The Sacrament of Marriage
Before the swinging sixties, before Buddy Holly and Elvis Presley, and even before Bill Haley and the Comets had set these Isles throbbing with the sound of Rock ‘n’ Roll, I fell in love for the first time. I was only sixteen, but it was the real thing. My Juliet, who was so beautiful, so pure, so perfect in every way seemed utterly beyond me. How could she possibly feel even so much as a spark, to match the flame that set me alight with love for her? I simply couldn’t believe it possible. How could such a beautiful creature even want to look at a gauche beanpole like me, who hadn’t even grown out of pimples and into poetry?
Yet, despite my incredulity some of my friends assured me that she did. I still couldn’t believe it even when some of her friends told me the same. If, after a Barn Dance at the local church hall, she hadn’t told me herself I would never have believed it. But she did and I floated around for a week on ‘cloud nine’ until a thought struck me that brought me down to earth again. She might think she loved me, but what if she knew what I was really like? What if she knew what a selfish self-absorbed oaf I really was? What if she knew how I behaved at home, how I treated my friends? What if she knew about all the hidden sins that shamed me – what then? The truth of the matter was, she was having all the same misgivings too. This happens to all Romeos and to all Juliets. The impasse that would otherwise permanently separate them is usually overcome when some sort of mutual confession takes place. The truth has to be told come what may, that love can continue on its way. If it is true love then love understands, makes allowances, and forgives as it is transposed into loving mercy and forgiveness.

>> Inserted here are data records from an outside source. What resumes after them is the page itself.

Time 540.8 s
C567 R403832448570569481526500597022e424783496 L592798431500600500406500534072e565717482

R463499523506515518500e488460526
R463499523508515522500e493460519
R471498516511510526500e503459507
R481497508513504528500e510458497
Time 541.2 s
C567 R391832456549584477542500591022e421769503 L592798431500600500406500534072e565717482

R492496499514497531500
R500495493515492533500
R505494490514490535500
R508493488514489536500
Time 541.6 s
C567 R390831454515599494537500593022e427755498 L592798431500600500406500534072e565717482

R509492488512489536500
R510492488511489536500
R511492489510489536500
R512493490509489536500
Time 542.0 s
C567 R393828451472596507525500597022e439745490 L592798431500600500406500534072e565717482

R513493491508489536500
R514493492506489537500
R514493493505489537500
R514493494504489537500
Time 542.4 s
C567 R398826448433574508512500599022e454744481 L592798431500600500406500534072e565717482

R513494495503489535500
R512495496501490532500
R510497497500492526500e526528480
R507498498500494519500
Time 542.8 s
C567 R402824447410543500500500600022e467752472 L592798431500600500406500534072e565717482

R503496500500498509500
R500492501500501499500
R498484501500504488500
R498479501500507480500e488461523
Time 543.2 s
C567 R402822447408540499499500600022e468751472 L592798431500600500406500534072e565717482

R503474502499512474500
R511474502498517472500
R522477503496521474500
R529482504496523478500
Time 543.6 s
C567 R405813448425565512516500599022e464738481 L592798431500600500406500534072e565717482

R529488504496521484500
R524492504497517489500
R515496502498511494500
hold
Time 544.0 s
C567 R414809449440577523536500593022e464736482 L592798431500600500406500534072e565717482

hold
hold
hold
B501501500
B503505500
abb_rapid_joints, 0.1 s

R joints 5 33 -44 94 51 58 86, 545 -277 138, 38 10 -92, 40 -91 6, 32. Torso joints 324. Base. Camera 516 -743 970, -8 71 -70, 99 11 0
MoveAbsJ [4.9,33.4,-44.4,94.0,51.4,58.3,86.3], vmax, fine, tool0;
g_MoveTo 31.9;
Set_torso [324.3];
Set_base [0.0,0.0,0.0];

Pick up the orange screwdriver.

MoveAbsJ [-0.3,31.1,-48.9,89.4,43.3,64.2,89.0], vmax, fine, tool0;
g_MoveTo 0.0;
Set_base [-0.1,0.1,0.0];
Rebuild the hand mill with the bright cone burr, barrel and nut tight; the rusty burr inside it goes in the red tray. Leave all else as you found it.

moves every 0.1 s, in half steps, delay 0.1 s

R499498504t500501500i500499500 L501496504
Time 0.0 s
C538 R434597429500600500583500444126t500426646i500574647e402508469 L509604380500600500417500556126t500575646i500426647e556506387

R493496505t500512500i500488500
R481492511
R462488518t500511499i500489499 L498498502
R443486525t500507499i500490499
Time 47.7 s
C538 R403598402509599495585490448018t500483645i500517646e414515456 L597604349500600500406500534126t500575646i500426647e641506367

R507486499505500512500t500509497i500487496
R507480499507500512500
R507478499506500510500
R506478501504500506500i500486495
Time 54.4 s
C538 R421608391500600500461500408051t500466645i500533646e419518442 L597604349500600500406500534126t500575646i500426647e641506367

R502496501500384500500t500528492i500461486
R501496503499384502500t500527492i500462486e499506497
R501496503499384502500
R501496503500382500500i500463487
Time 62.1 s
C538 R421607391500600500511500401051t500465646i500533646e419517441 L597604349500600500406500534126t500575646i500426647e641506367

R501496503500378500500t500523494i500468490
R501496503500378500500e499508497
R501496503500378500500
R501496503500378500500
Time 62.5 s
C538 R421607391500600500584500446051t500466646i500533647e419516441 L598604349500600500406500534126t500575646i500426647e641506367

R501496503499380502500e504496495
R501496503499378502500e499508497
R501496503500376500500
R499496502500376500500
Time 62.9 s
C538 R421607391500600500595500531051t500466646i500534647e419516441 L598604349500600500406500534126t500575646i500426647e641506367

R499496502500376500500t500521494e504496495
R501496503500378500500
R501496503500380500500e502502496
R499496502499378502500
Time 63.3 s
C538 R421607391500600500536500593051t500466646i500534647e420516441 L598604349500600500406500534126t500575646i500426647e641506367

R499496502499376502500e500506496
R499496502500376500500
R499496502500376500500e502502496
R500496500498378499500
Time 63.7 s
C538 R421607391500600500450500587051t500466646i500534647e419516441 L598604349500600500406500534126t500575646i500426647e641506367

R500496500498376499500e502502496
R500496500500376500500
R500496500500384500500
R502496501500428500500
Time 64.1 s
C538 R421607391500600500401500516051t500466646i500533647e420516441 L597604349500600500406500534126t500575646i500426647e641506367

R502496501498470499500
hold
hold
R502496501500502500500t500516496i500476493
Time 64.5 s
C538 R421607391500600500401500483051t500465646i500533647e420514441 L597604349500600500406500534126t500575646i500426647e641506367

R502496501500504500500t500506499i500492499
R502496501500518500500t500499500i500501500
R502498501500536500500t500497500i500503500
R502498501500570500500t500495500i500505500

Exactly the same thing happens when parents, teachers, and preachers tell us that God really does love us. At first it is difficult to believe, at least as we have come to understand the word love. Then comes the moment when God tells us himself by enabling us to experience his love reaching out to touch us, even if it is only for a brief moment in or out of prayer. Suddenly everything changes, but nevertheless the same misgivings begin to fill us that filled Romeo and Juliet. Can he continue to love me, when all my faults and failings are known? Once again it is time to express them, to find out if we are still loved despite them all. It is then that God’s love is seen for what it is, reaching out to us as loving mercy, forgiving even the most hidden and even the most hideous sins that would prevent him making his home within us, as promised at the Last Supper.
It is then that God’s loving mercy is seen for what it is, for the first but not for the last time. The healing, and the whole-making process will continue unless pride prevails upon us to run away, as it did for Adam. The Jewish existential philosopher, Martin Buber, reminds us how God called out in Paradise lost: – “Adam where are you, Adam where are you?” - not because God did not know where Adam was, but because Adam did not know where he was, as pride sent him headlong into hiding from God for fear that his sin had put him beyond his loving mercy. No sin, however heinous is beyond his Divine Mercy. What Adam did after he had sinned is what we can sometimes do for a life time as the poet Francis Thompson so clearly expressed in–The Hound of Heaven: - ‘I fled him down the nights and down the days, I fled him, down the arches of the years. I fled him down the labyrinthine ways of my own mind; and in the mist of tears I hid from him, under running laughter. But with unhurried chase, and unperturbed pace, deliberate speed, majestic instancy, they beat – and a Voice beat more instant than the feet’ – “All things betray thee who betrayest Me.”
On the feast of the Immaculate Conception, the Year of Divine Mercy was inaugurated by Pope Francis. But first, before we proclaim God’s Mercy to the world, we must first learn to receive it for ourselves, for nobody listens to those who don’t first practise what they preach. The age old Christian spiritual tradition teaches us how to do this, by learning how to stop running and begin waiting on God, to receive his Divine Mercy. Only then will we change from what we were into what God made us to become, so that we can teach others what has been, or rather is being done for us, by his Divine Mercy.